「首相の談話」も「安倍の談話」もいらない。「国民の良識の声」を上げよう。
「富士の白雪」「荒城の夜半の月」と使われる「の」は、連体の格助詞として所有や所属の関係性を表すと説明される。
ゆく秋の大和の国の薬師寺の塔の上なるひとひらの雲
と詠われれば、その美しさが引き立って、「の」も本望であろう。これに反して、「違憲の法案」「首相の野次」「こけの一念」「バカの一つ覚え」という最近の使われ方では、「の」が泣いている。
言葉は生き物である。この「の」が時に、思いもかけない役割を演じる。かつて、紀元節を「建国記念日」として復活しようという目論見が難航したとき、反対派国民を宥めるために「の」が動員された。「建国記念の日」として祝日になったのはご存じのとおり。漢語と漢語の間にはさまった「の」は、両漢語の一体感や連結度を緩和する働きをもつようである。ごつごつとした語感を、若干なりともマイルドにもする。
いままた、安倍首相は、この「の」働きに期待し利用しようとしていると伝えられる。戦後70年の「首相談話」を「首相の談話」にしようというのだ。

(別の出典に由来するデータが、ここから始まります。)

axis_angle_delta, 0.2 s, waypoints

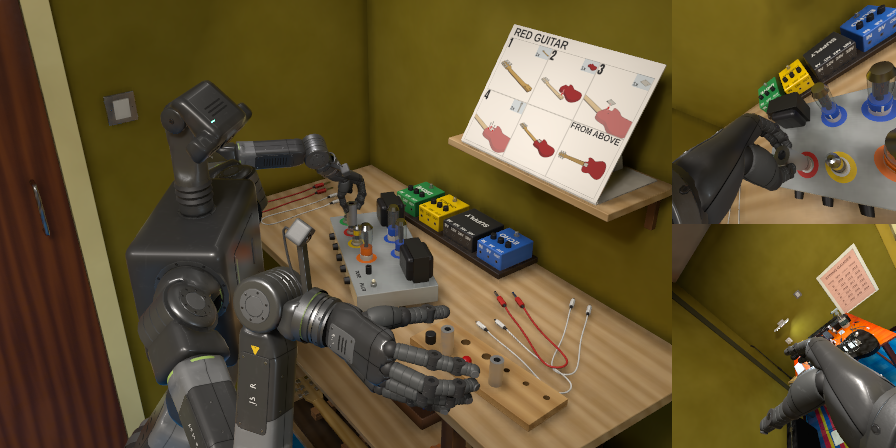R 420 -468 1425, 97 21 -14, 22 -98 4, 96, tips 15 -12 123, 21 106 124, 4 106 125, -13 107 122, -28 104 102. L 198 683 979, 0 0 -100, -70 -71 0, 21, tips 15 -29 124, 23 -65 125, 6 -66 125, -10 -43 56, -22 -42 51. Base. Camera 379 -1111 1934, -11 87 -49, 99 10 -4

本日(6月25日)の毎日新聞トップ記事に次の一節がある。
内閣総務官室によると、「首相談話」には閣議決定が必要だが、「首相の談話」は首相の決裁で出すことができる。首相が13年末に靖国神社を参拝した際に出したのは「首相の談話」だった。政府関係者は「党や役所が嫌がっていると『首相の談話』になる。障害がなければ『の』が取れる」と解説する。
「首相談話」と「首相の談話」。ちょっと似てるが大きく違うというのだ。国民には何とも分からない情けない話。96条先行改憲から始まって、官邸人事による内閣法制局長官の首のすげ替え、そして集団的自衛権行使容認を認める解釈改憲まで、安倍晋三のやることなすことすべてが姑息極まるというほかはない。もっとも、姑息な「首相の談話」発表は、「首相談話」発表に政権内部の異論があることの自認だと明らかになった。さあ、勇躍「首相談話」とするか、それともひっそり「首相の談話」しか出せないと割り切るか。「安倍の思案のしどころ」だ。「国民の反対の声の大きさの読み方の如何」にかかってもいる。

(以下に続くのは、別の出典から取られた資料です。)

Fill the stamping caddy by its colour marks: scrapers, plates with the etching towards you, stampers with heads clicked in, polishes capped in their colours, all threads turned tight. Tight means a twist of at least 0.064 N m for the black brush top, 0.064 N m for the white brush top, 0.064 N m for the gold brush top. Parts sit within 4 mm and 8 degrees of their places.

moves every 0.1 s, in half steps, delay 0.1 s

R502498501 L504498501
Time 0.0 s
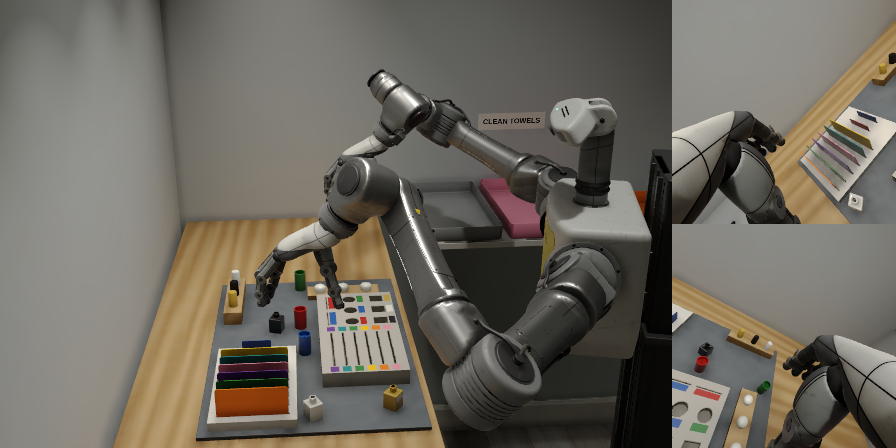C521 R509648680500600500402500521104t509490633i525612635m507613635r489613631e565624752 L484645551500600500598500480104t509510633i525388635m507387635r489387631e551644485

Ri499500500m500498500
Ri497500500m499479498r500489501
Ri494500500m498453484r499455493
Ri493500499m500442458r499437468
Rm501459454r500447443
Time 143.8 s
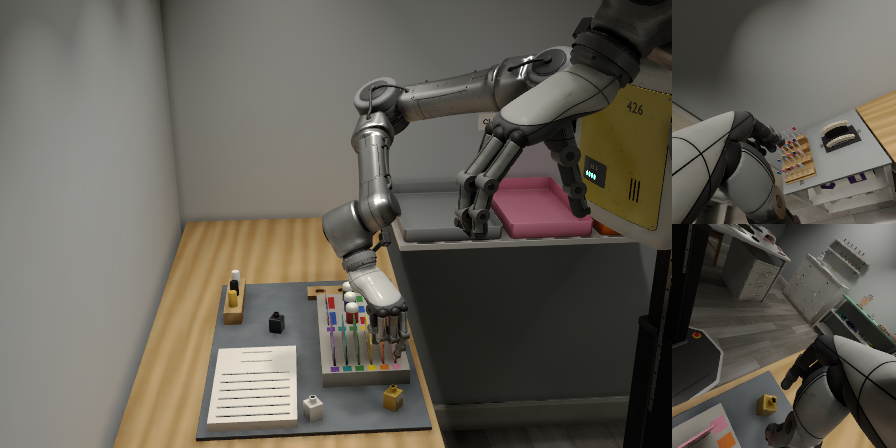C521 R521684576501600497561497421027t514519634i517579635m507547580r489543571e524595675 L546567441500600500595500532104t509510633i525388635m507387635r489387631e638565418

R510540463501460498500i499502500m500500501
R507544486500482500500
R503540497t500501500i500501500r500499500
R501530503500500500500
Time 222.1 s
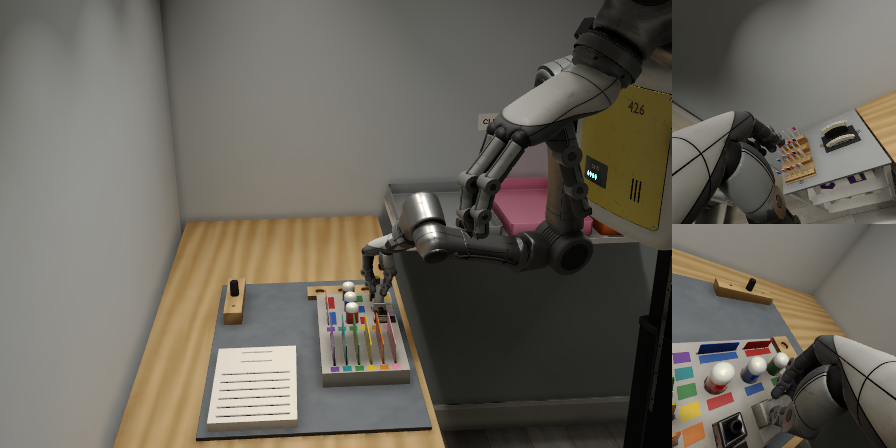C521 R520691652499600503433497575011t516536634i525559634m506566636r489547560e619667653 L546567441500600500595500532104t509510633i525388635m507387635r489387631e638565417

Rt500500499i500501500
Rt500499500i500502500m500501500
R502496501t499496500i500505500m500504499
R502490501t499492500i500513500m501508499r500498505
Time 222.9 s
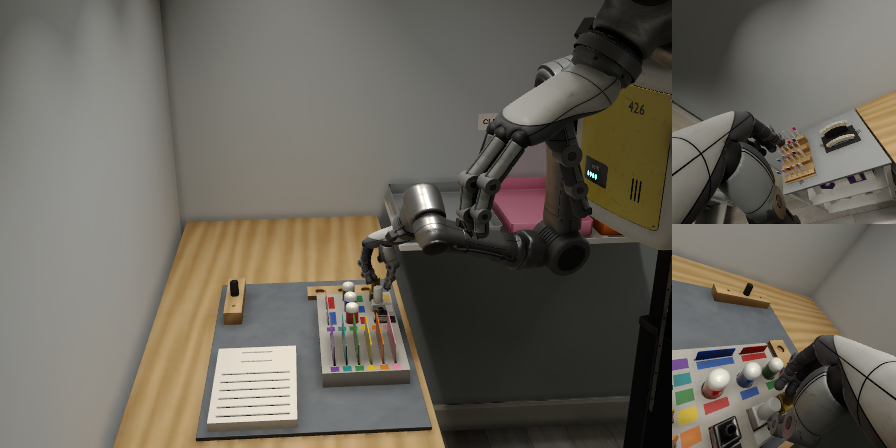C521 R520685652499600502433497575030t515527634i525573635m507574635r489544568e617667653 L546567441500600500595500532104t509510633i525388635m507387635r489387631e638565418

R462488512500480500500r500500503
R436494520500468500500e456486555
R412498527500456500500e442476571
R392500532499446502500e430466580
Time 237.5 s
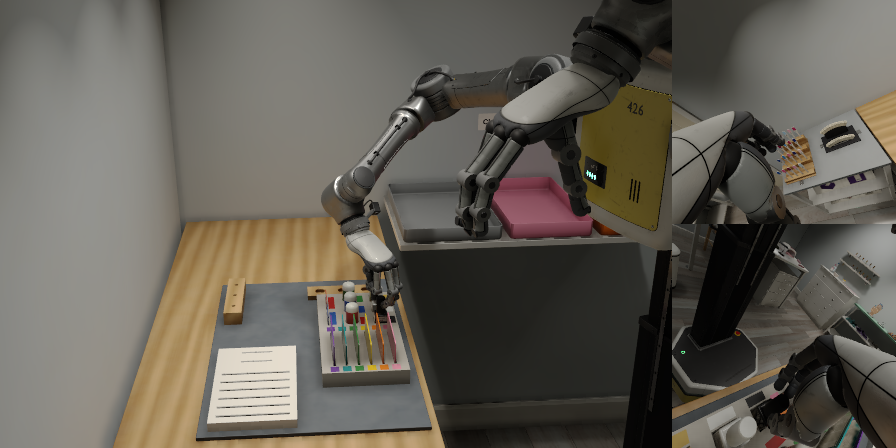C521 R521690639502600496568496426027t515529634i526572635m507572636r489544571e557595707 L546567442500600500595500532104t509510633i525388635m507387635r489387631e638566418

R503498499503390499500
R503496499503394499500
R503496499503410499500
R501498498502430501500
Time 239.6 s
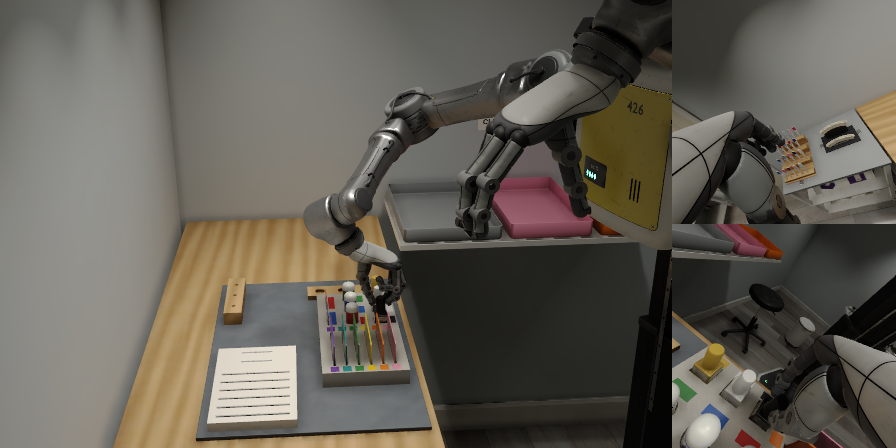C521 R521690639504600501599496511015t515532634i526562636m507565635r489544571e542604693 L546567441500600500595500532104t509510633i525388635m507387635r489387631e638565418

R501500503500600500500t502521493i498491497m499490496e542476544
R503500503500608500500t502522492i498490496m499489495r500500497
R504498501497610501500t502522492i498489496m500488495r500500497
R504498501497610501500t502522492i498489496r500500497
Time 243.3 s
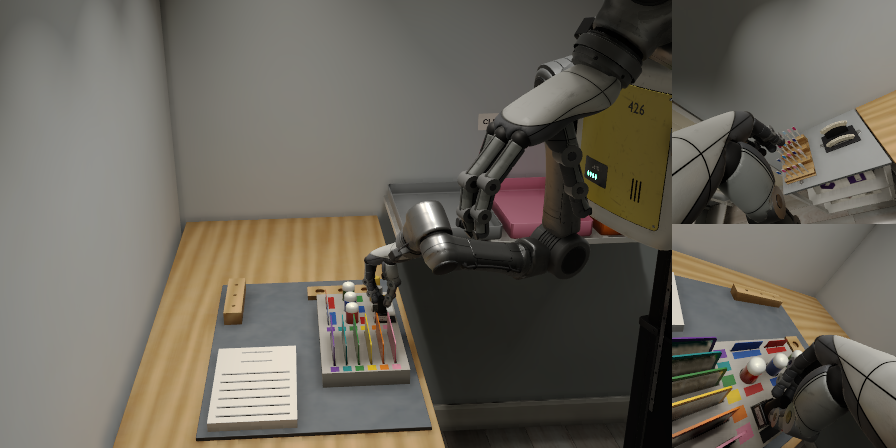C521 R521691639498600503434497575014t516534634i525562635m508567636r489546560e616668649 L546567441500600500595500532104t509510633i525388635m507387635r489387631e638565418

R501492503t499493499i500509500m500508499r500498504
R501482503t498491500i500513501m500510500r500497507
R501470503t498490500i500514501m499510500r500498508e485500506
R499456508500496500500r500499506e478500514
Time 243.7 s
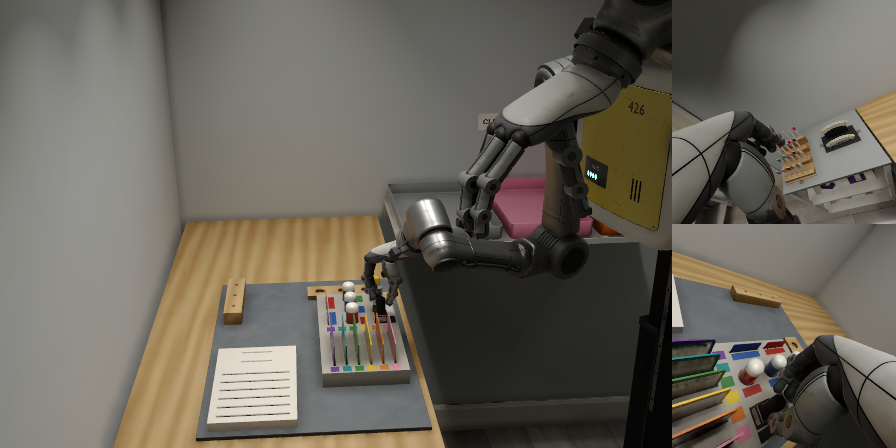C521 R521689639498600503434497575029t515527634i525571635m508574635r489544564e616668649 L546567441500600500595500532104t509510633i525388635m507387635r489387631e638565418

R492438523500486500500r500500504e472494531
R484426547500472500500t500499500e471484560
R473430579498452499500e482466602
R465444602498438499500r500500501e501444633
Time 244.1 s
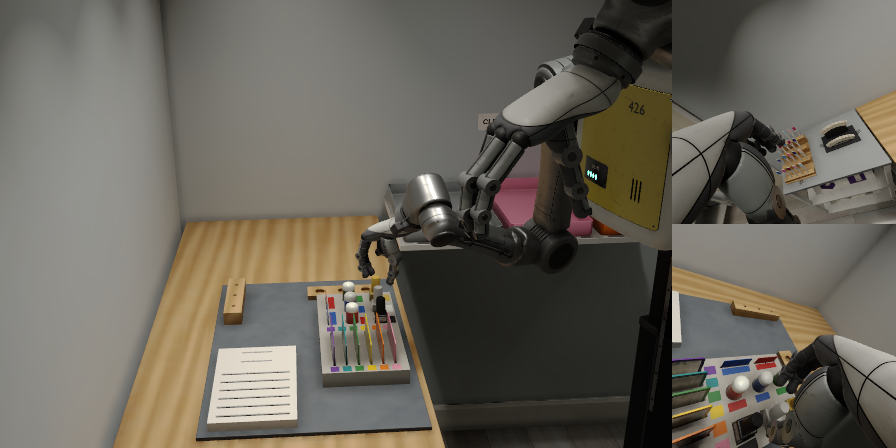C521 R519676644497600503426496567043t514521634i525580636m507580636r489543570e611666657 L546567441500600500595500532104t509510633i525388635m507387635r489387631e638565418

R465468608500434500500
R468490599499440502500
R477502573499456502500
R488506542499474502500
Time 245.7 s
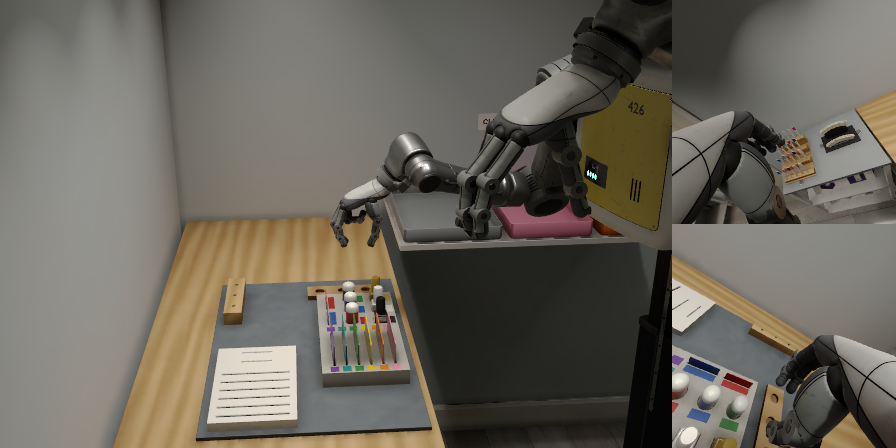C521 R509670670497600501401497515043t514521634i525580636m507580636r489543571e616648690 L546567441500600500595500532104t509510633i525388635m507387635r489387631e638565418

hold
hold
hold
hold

同じ毎日の記事の見出しは、「戦後70年談話:首相、前倒しで独自色 過去の談話に縛られず」というもの。当然に8月15日に発表と誰もが思っていた談話の時期を、8月上旬に前倒しするという。そして、内容に「安倍カラーの独自色」を出したいというのだ。「内容のフリーハンドを確保しようという思惑が透ける」「8月15日には政府主催の全国戦没者追悼式が東京都内で開かれ、首相が式辞を述べる。首相官邸関係者は、この日と70年談話の発表が重なることを懸念した」「閣議決定をしないことで、首相自身の歴史観を談話に反映する判断をしたものとみられる」とも報じられている。
首相がこだわる安倍カラーとは国防色のことだ。軍服の色、軍靴の色、銃の色、火薬の色、砲弾の色、戦車の色である。もしかしたら、どす黒い血の色も交じっている。沖縄慰霊の日の行事では「帰れ」コールを浴び、沖縄戦で肉親を失った82歳の県民から「戦争屋は出て行け」と怒声を浴びせられた(琉球新報など)安倍晋三ではないか。今の世に安倍カラーを押し出せば、当然のことながら歴史修正主義談話とならざるを得ない。

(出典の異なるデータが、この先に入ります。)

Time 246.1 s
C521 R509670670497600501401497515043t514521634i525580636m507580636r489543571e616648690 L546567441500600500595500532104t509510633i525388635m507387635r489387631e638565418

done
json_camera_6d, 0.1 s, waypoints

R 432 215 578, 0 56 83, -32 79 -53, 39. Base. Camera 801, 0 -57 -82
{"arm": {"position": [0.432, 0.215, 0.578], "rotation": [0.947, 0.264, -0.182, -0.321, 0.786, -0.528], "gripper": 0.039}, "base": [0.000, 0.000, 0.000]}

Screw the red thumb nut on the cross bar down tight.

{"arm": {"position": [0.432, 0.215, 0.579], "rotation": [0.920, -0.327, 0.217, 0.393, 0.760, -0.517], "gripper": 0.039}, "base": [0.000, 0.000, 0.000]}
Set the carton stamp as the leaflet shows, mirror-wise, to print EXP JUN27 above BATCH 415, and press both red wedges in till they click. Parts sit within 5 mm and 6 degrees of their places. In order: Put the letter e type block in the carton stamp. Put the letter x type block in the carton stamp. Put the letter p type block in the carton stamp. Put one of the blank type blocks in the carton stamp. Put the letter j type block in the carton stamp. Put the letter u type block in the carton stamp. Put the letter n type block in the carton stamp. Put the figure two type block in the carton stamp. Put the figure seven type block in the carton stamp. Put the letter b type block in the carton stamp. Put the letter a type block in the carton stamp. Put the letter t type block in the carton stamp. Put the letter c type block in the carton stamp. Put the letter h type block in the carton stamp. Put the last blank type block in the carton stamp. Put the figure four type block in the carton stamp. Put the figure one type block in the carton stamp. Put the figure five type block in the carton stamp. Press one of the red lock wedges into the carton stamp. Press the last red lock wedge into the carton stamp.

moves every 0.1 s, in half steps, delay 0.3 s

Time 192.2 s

「首相(の)談話」も、「安倍(の)談話」も要らない。安倍晋三に勝手なことを言わせておいてはならない。これを批判し、これに対抗して、「戦後70年 国民の良識の声」をこそ上げようではないか。
曇りのない目で過去を見つめ、我が国がおかした植民地政策と侵略戦争の過ちを率直に認めるところからしか、アジアの諸国民との揺るぎない友好関係を築くことはできない。そのような声を上げる場を緊急に作ろう。今年の8月15日までに。